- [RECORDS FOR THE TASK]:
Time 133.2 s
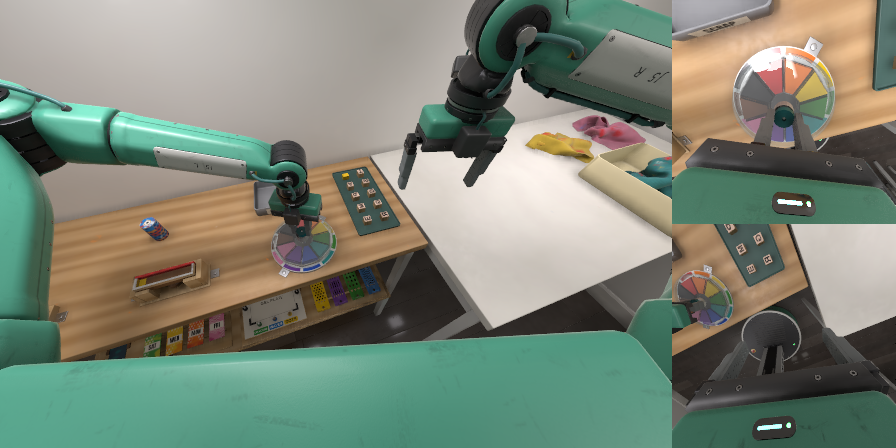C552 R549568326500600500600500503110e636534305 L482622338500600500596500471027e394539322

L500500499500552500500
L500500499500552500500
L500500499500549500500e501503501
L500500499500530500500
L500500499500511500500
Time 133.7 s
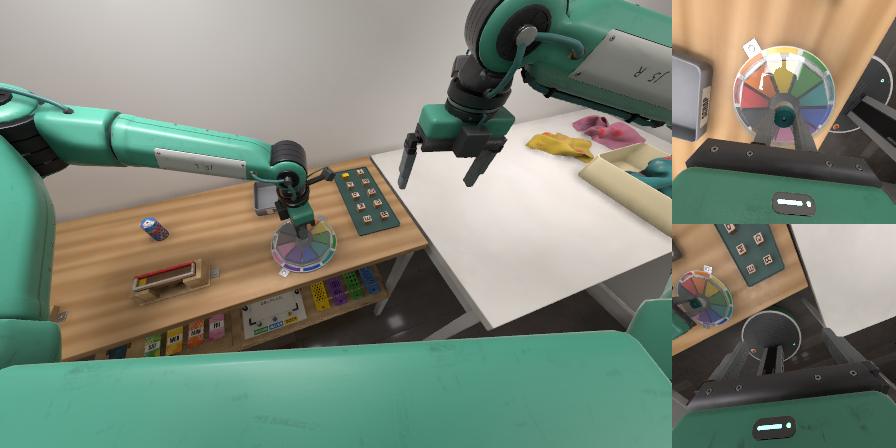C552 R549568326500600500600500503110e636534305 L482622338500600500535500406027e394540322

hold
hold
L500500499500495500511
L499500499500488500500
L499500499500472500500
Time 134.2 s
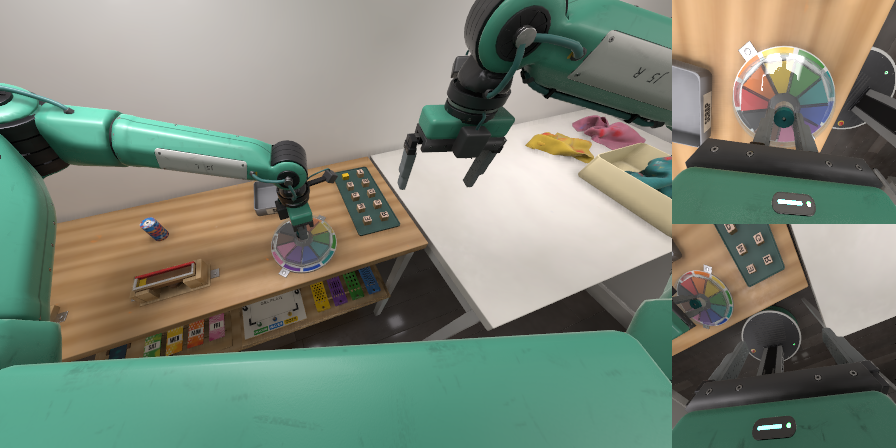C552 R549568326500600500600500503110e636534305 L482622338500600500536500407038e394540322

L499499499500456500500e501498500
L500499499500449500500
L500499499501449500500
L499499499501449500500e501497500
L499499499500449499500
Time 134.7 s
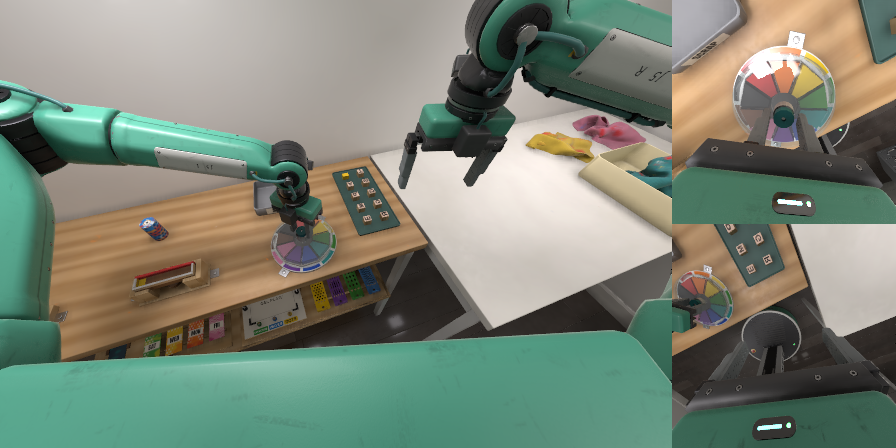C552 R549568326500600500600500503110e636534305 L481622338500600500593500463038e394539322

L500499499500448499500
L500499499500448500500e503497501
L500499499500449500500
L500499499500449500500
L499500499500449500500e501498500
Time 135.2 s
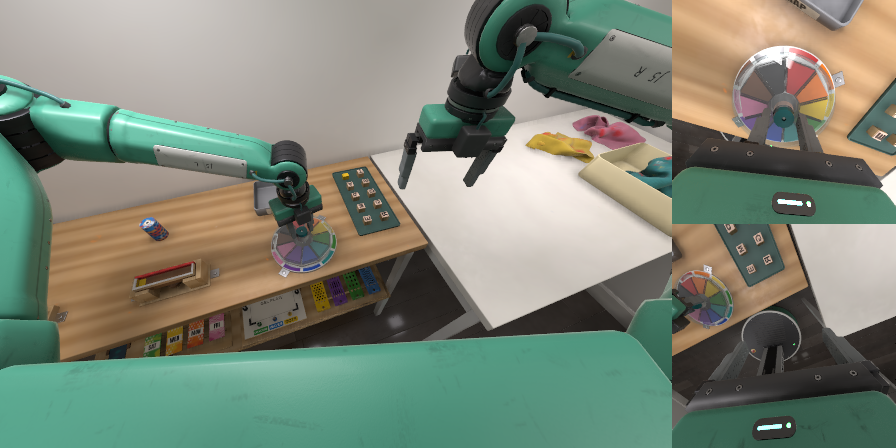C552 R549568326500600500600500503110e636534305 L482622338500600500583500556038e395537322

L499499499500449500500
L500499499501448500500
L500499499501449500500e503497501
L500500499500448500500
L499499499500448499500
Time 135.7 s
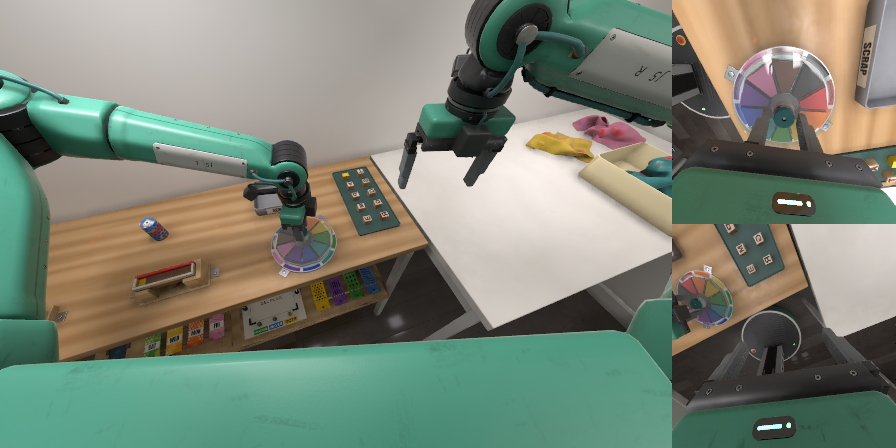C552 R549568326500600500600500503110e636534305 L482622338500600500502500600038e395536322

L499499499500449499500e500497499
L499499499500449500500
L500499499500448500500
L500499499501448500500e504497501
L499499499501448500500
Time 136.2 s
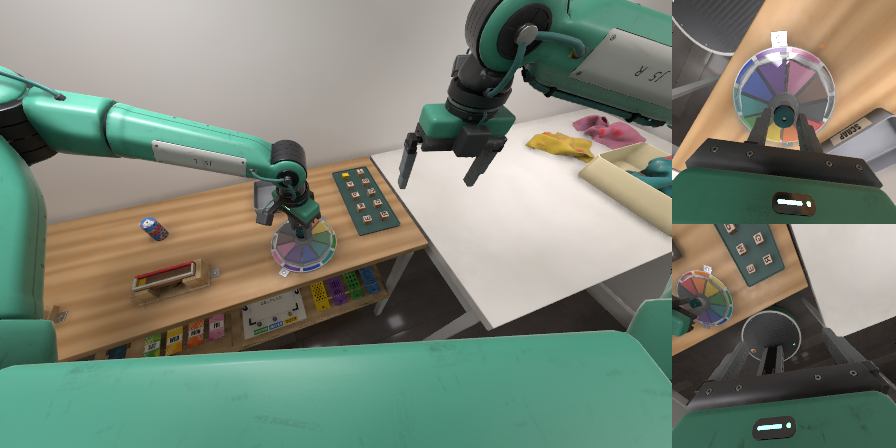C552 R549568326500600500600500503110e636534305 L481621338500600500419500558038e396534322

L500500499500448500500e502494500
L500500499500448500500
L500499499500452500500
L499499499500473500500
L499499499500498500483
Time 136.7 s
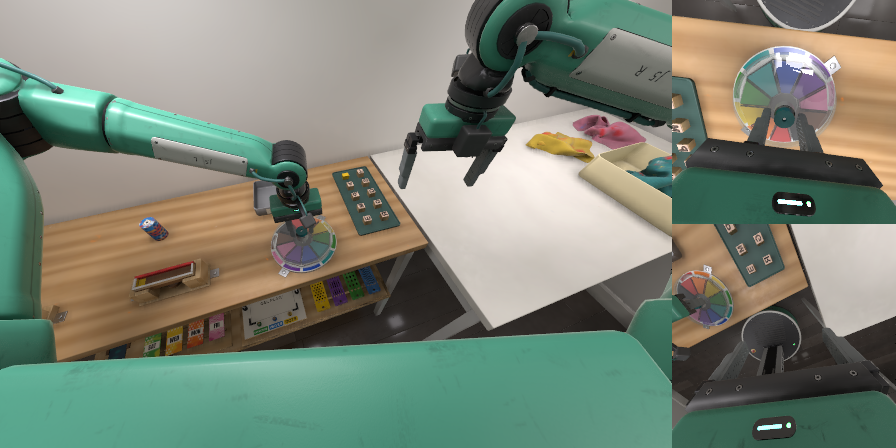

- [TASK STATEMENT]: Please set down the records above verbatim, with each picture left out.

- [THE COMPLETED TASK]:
Time 133.2 s
C552 R549568326500600500600500503110e636534305 L482622338500600500596500471027e394539322

L500500499500552500500
L500500499500552500500
L500500499500549500500e501503501
L500500499500530500500
L500500499500511500500
Time 133.7 s
C552 R549568326500600500600500503110e636534305 L482622338500600500535500406027e394540322

hold
hold
L500500499500495500511
L499500499500488500500
L499500499500472500500
Time 134.2 s
C552 R549568326500600500600500503110e636534305 L482622338500600500536500407038e394540322

L499499499500456500500e501498500
L500499499500449500500
L500499499501449500500
L499499499501449500500e501497500
L499499499500449499500
Time 134.7 s
C552 R549568326500600500600500503110e636534305 L481622338500600500593500463038e394539322

L500499499500448499500
L500499499500448500500e503497501
L500499499500449500500
L500499499500449500500
L499500499500449500500e501498500
Time 135.2 s
C552 R549568326500600500600500503110e636534305 L482622338500600500583500556038e395537322

L499499499500449500500
L500499499501448500500
L500499499501449500500e503497501
L500500499500448500500
L499499499500448499500
Time 135.7 s
C552 R549568326500600500600500503110e636534305 L482622338500600500502500600038e395536322

L499499499500449499500e500497499
L499499499500449500500
L500499499500448500500
L500499499501448500500e504497501
L499499499501448500500
Time 136.2 s
C552 R549568326500600500600500503110e636534305 L481621338500600500419500558038e396534322

L500500499500448500500e502494500
L500500499500448500500
L500499499500452500500
L499499499500473500500
L499499499500498500483
Time 136.7 s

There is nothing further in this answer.